Sorry to sound so grim but I’m an extremely pragmatic person and in view of what I see happen every day, I need to take death into account. Yes, it’s the fear of mortality that so much Literature talks about and it is certainly the hardest part of ageing. Funnily, I went through a very profound hypochondriac bout at 30 when I was writing my PhD dissertation, mortally afraid (ha, ha…) that I would die before finishing it. Realizing, once the thing was submitted, the silliness of it all, I decided to face life as it came in a kind of perpetual ‘carpe diem’ (highly recommended against hypochondria).

I am certainly digressing today… must be my ageing brain…
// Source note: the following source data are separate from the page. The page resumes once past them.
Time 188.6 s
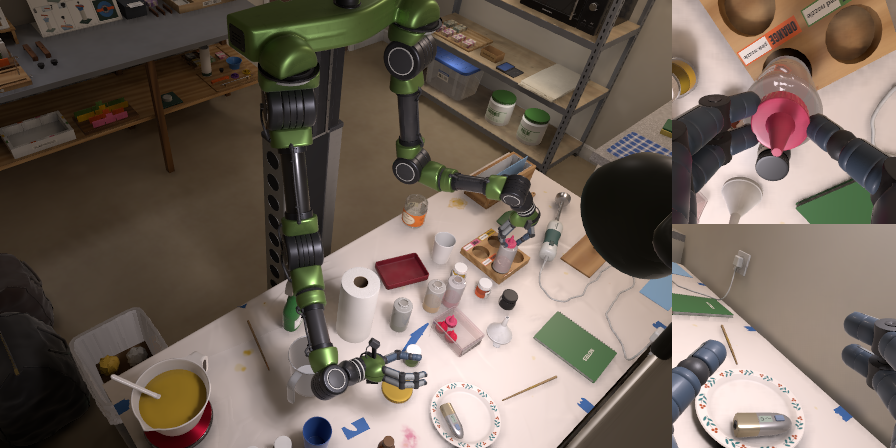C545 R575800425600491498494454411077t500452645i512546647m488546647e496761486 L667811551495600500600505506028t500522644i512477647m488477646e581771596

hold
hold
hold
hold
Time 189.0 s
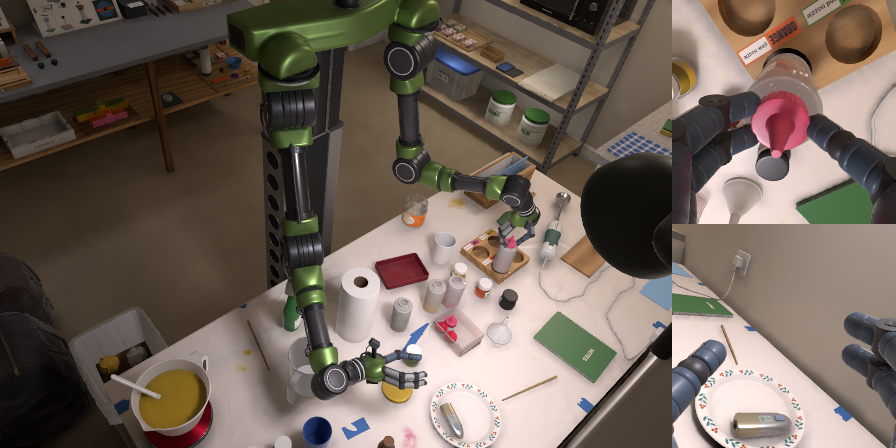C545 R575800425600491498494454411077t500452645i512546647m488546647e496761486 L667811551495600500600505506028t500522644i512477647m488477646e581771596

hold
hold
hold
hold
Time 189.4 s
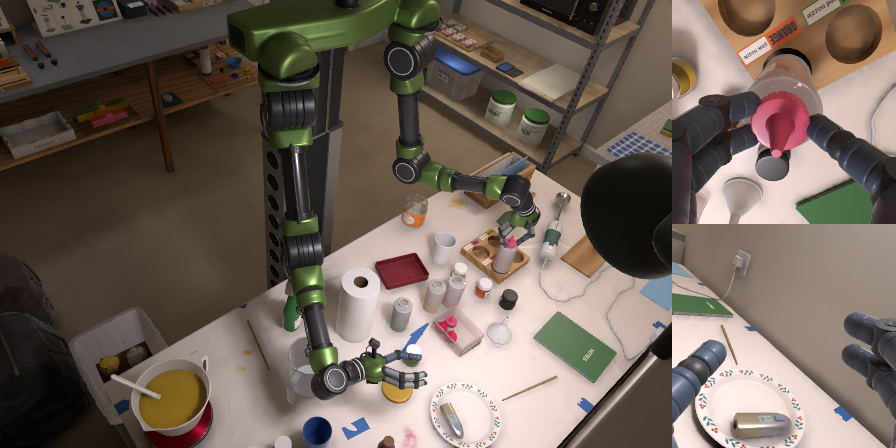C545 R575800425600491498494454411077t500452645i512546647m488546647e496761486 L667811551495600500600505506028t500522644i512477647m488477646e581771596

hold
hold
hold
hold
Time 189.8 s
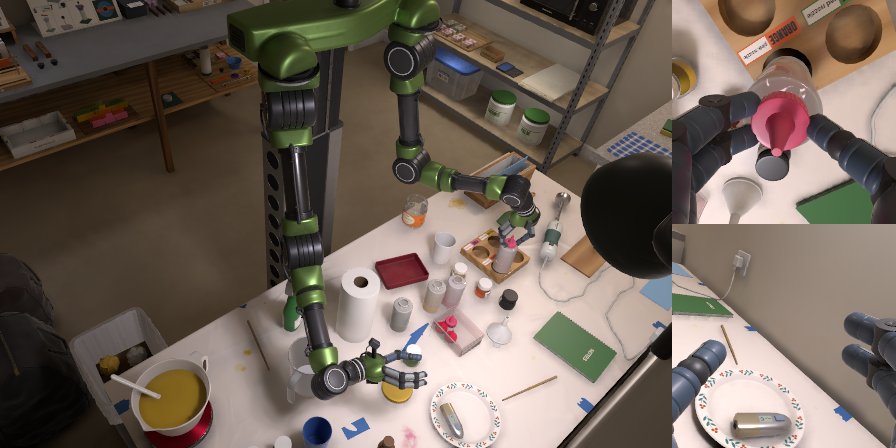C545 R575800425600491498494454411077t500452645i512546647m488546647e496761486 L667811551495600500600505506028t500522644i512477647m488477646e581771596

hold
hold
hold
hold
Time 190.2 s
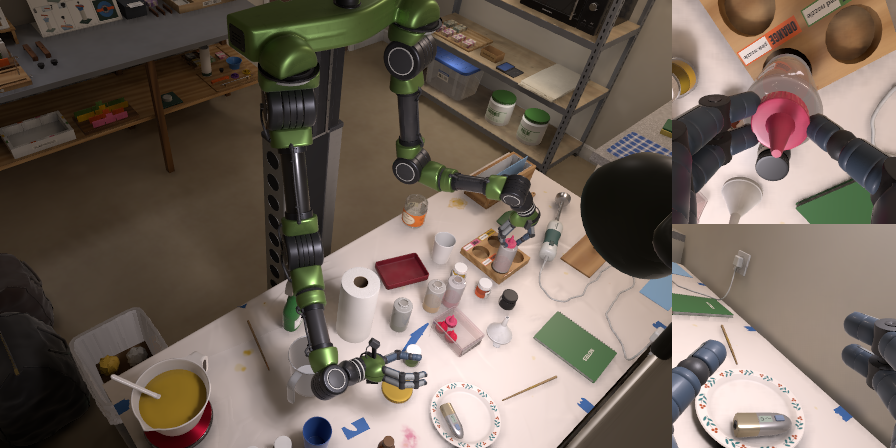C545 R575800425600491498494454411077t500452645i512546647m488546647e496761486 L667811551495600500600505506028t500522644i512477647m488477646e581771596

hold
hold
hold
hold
The conversation with my friend revealed that 50 is when you count your academic eggs in the basket and ponder what they are worth and whether you want to go on producing them at the same crazy rhythm. The answer is no. A relative no. In the Humanities 50 is still a rather young age, the time when you may turn out to be ‘wise’, if that word still makes any sense, after decades of reading. It is also the age in which you tell yourself that ‘since what I love doing is reading, why don’t I simply use all my time for it?’. It’s very tempting. This is why the ages between 50 and 55 are, I’m sure, the time when many researchers start to slow down, not because they lose interest in their subjects (quite the opposite) but because they want to be let alone by a system that demands an absurd, stressful productivity offering very little reward.
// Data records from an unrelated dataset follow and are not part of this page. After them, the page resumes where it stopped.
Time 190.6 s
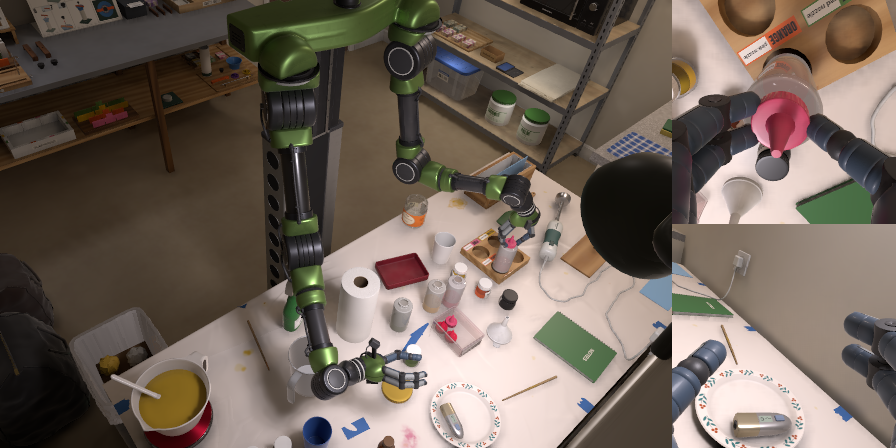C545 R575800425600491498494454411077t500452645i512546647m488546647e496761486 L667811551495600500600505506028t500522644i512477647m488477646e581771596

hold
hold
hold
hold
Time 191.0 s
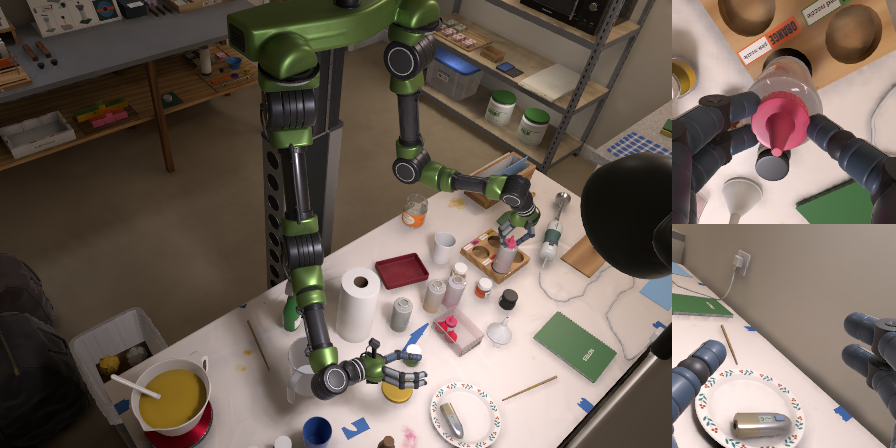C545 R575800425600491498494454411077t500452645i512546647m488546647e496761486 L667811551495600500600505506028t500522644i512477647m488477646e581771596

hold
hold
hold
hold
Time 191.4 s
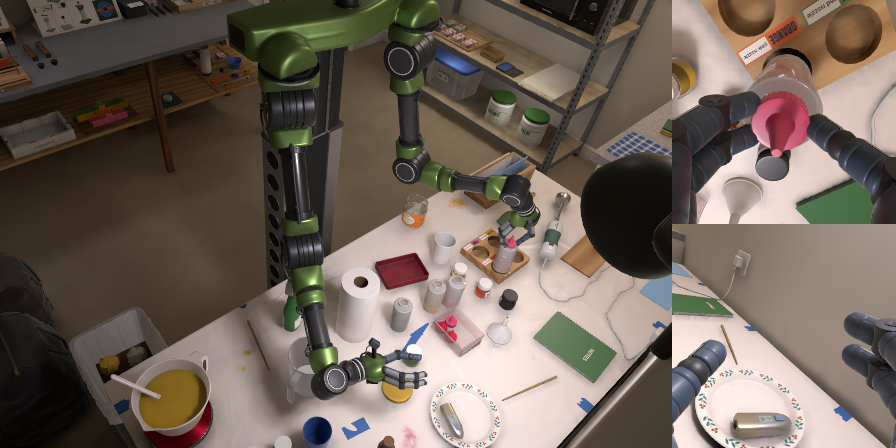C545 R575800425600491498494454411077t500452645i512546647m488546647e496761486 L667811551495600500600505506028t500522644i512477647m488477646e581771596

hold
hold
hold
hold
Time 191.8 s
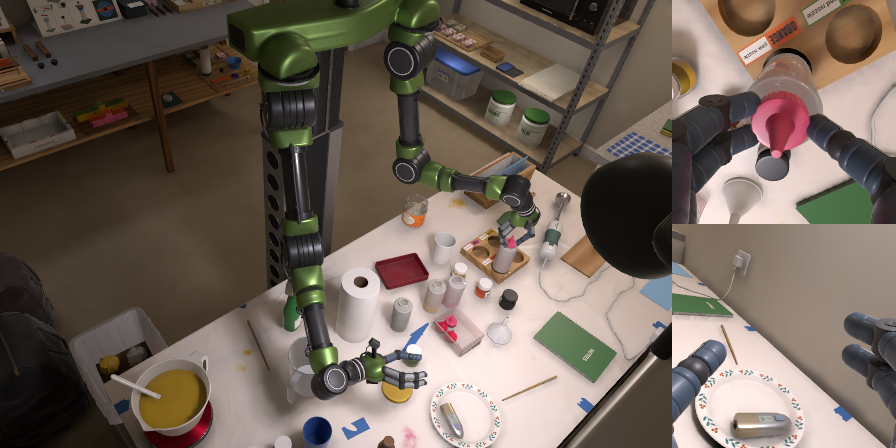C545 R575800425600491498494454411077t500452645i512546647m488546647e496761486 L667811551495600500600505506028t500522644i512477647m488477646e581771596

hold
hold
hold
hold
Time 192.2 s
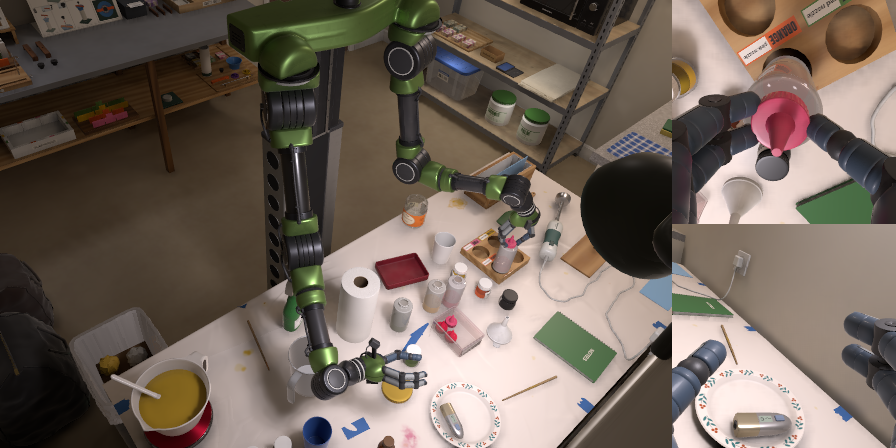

At this point and after twenty-odd years of teaching my friend has decided to teach exclusively online, a possibility that his university offers; another dear male friend chose to transfer to UNED at a similar age. I have tried online teaching myself and I know that I need personal contact with my students, but I also know that this year for the first time I am teaching in a more detached, mechanical way, pretending I don’t notice the students’ disinterest (with few exceptions). My sociologist friend has run a diversity of research projects and is a well-known scholar, with an enviable h-index and all that. Possibly because he is already a full professor and, hence, lacks the enticement (carrot?) of becoming one I can see he is fast losing interest in accumulating more achievements. He is clearly aiming at pleasing himself in his research and this is what he advised me to do–a course for which I am certainly aiming. As my friend told me, the way we’re valued should be a logical result of our academic career, meaning that if you go out of your way only to accrue merits you’re heading for deep disappointment.

I have in my own Department and among the six most senior colleagues past 59 good examples of academic hyperactivity, one in particular who positively bloomed when reaching 50 or thereabouts. This is always an enticement. What drains the energy of any ageing scholar are the achievements of the very young, for this is when you start thinking that you’ve already missed the chance to do this or that. Perhaps one of the most glaringly overlooked aspects of our academic monitoring system is that its obsession for productivity is ageist, in that it requires an amount of energy impossible to sustain in the long run. Or not just impossible but also counterproductive, for past certain age one starts losing the concern about what others may think and this is how academic careers dwindle and evaporate.

To sum up the argument here, while most people place the midlife crisis around 40 (at least the Spanish idiom is ‘la crisis de los 40’), I find that for a Humanities teacher/researcher this happens, rather, at 50. It is not, however, a sad time in which you bemoan what will not be but a happy time when you start enjoying what I can only call, in the best sense, maturity.